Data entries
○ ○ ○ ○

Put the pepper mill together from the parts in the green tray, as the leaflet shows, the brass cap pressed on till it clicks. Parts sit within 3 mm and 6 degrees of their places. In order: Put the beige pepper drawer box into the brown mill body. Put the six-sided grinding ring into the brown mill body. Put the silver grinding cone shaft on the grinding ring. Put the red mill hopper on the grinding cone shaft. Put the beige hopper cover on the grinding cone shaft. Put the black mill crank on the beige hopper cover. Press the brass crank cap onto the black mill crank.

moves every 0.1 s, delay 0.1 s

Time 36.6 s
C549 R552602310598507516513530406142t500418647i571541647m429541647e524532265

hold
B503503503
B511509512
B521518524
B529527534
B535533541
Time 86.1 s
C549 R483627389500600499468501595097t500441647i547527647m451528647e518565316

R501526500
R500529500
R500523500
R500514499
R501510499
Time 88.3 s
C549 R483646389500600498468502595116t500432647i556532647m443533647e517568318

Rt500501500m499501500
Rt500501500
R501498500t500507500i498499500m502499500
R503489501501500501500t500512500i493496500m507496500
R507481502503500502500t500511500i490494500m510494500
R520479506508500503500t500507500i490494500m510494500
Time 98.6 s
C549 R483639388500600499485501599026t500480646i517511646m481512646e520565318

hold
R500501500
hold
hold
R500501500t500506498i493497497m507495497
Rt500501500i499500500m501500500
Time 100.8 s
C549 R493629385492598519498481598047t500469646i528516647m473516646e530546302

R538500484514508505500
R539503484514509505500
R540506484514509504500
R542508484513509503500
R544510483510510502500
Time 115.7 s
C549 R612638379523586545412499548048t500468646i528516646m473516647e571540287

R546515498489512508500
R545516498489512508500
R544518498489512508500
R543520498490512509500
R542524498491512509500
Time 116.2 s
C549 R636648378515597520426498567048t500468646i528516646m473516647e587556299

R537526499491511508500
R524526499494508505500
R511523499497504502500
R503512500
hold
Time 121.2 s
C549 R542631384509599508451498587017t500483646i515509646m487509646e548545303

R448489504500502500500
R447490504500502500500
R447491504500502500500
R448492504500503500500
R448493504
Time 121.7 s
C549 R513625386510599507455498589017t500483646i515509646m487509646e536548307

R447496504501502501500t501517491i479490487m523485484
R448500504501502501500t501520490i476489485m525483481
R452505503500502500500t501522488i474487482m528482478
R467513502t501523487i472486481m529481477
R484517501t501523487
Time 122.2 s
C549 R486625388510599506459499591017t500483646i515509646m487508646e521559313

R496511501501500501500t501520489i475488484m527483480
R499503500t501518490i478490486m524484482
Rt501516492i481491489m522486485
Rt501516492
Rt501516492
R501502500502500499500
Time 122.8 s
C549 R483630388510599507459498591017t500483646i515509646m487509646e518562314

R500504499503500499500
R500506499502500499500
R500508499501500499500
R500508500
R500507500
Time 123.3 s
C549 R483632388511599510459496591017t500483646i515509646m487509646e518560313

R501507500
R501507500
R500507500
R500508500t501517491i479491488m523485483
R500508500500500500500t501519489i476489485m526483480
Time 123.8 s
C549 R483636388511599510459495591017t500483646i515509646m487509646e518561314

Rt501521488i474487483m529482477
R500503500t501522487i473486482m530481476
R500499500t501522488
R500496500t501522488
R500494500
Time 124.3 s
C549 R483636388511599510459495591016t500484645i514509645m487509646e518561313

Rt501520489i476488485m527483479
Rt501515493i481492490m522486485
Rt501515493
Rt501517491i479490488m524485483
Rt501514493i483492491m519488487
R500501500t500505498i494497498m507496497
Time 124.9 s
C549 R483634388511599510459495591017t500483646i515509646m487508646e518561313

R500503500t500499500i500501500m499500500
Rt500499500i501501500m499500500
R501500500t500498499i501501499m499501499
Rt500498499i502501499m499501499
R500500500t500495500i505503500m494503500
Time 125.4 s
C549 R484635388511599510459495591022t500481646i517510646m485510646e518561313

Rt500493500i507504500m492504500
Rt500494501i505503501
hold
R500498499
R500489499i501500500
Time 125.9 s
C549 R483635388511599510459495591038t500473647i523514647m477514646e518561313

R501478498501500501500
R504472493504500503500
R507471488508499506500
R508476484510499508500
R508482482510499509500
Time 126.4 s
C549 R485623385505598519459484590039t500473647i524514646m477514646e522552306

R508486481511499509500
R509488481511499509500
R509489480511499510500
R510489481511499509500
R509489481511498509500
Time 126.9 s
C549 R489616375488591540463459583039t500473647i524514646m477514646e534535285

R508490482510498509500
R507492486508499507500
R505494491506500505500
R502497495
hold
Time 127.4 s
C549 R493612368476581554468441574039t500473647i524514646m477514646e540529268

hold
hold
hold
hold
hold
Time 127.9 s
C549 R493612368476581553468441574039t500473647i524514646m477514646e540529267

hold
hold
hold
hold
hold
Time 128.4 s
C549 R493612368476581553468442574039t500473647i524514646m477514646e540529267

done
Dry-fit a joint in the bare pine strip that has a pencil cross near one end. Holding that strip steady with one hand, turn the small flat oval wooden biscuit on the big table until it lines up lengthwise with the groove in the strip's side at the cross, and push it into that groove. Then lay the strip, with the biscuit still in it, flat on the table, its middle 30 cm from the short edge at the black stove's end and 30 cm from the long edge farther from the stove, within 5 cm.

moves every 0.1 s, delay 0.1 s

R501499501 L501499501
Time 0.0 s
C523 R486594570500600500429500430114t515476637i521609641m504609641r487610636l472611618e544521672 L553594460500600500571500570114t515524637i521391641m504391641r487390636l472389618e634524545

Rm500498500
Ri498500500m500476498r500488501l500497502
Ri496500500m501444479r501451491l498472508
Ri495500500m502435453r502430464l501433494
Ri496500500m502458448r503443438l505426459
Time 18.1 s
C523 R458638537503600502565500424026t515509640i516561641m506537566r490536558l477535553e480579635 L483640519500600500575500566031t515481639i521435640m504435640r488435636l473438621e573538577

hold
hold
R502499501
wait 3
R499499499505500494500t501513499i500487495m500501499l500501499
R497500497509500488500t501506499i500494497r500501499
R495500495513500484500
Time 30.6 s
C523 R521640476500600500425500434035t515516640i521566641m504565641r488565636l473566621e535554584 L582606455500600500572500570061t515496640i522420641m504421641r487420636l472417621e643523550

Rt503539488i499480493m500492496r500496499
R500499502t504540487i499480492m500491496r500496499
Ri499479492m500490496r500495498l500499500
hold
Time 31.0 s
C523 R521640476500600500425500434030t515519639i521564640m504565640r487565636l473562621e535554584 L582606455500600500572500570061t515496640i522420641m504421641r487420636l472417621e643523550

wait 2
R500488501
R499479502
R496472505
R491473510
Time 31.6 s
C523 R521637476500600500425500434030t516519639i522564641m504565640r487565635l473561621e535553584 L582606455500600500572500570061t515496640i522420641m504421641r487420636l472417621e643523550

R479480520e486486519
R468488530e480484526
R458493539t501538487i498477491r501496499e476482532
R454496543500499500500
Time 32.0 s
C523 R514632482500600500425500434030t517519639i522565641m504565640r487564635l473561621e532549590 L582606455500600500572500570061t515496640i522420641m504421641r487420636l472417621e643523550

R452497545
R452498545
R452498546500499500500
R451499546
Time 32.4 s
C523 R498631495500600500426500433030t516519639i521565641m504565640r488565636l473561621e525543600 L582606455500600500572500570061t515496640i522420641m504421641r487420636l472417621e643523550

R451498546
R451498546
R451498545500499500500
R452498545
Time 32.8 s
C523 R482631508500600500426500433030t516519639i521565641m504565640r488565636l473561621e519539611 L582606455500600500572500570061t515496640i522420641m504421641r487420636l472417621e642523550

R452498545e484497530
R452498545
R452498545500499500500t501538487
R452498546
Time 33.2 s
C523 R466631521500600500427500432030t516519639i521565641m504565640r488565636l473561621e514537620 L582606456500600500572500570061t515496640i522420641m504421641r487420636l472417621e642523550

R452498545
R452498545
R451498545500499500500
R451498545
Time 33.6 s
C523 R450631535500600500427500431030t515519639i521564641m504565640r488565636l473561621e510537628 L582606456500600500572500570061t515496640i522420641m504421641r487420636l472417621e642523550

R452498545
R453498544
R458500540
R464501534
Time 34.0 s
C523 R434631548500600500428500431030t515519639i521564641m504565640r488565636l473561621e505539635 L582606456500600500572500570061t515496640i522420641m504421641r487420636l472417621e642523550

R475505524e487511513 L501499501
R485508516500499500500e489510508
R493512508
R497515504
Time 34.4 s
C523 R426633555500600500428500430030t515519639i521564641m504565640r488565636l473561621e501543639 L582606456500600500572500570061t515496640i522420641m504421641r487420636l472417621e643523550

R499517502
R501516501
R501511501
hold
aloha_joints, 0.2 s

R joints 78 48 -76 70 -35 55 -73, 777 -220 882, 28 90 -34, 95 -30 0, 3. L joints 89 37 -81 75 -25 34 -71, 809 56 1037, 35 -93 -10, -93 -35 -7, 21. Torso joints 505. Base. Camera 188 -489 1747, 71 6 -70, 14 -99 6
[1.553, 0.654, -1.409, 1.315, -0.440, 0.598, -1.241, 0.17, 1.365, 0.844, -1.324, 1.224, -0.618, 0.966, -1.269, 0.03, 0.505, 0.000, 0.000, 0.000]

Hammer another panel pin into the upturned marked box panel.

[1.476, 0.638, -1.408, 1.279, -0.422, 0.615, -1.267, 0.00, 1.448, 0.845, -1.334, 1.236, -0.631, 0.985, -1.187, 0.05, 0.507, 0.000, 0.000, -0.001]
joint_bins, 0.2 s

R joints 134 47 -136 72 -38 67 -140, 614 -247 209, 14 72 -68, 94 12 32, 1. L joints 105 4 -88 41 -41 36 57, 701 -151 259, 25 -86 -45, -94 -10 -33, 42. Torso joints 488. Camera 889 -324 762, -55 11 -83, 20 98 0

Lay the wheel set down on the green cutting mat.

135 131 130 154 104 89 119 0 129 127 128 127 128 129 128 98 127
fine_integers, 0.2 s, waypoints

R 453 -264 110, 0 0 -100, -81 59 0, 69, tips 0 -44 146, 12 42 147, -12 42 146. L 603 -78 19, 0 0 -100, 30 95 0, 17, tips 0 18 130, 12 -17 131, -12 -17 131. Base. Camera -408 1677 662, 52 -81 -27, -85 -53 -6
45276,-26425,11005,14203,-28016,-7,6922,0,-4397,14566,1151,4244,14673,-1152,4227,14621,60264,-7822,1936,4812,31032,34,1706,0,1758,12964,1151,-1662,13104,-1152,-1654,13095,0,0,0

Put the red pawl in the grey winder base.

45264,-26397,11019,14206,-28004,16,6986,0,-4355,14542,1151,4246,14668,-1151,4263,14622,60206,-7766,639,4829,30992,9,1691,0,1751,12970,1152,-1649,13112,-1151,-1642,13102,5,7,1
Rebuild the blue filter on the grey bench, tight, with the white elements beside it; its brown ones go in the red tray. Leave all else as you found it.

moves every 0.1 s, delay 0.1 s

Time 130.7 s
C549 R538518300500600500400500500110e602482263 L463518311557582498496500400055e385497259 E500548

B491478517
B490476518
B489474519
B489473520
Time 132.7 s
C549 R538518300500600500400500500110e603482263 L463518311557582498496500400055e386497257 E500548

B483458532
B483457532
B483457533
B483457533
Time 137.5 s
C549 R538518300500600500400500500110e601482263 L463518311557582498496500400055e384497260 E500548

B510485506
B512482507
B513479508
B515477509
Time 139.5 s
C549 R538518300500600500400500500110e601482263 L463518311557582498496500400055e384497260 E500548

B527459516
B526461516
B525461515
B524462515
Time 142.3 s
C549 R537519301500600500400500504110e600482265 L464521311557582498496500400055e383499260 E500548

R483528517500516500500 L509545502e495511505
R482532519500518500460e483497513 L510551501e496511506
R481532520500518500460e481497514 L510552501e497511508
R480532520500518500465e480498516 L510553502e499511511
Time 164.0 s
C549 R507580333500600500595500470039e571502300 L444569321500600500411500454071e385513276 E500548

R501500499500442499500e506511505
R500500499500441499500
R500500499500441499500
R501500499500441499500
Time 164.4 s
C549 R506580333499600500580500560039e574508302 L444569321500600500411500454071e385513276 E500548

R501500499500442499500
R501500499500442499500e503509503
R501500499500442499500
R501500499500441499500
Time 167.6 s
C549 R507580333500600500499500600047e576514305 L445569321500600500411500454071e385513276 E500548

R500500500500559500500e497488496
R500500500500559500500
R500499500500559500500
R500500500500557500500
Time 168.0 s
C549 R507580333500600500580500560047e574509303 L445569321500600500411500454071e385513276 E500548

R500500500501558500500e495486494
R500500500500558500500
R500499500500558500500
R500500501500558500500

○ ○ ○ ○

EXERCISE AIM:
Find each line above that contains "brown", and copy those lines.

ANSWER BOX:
Put the pepper mill together from the parts in the green tray, as the leaflet shows, the brass cap pressed on till it clicks. Parts sit within 3 mm and 6 degrees of their places. In order: Put the beige pepper drawer box into the brown mill body. Put the six-sided grinding ring into the brown mill body. Put the silver grinding cone shaft on the grinding ring. Put the red mill hopper on the grinding cone shaft. Put the beige hopper cover on the grinding cone shaft. Put the black mill crank on the beige hopper cover. Press the brass crank cap onto the black mill crank.
Rebuild the blue filter on the grey bench, tight, with the white elements beside it; its brown ones go in the red tray. Leave all else as you found it.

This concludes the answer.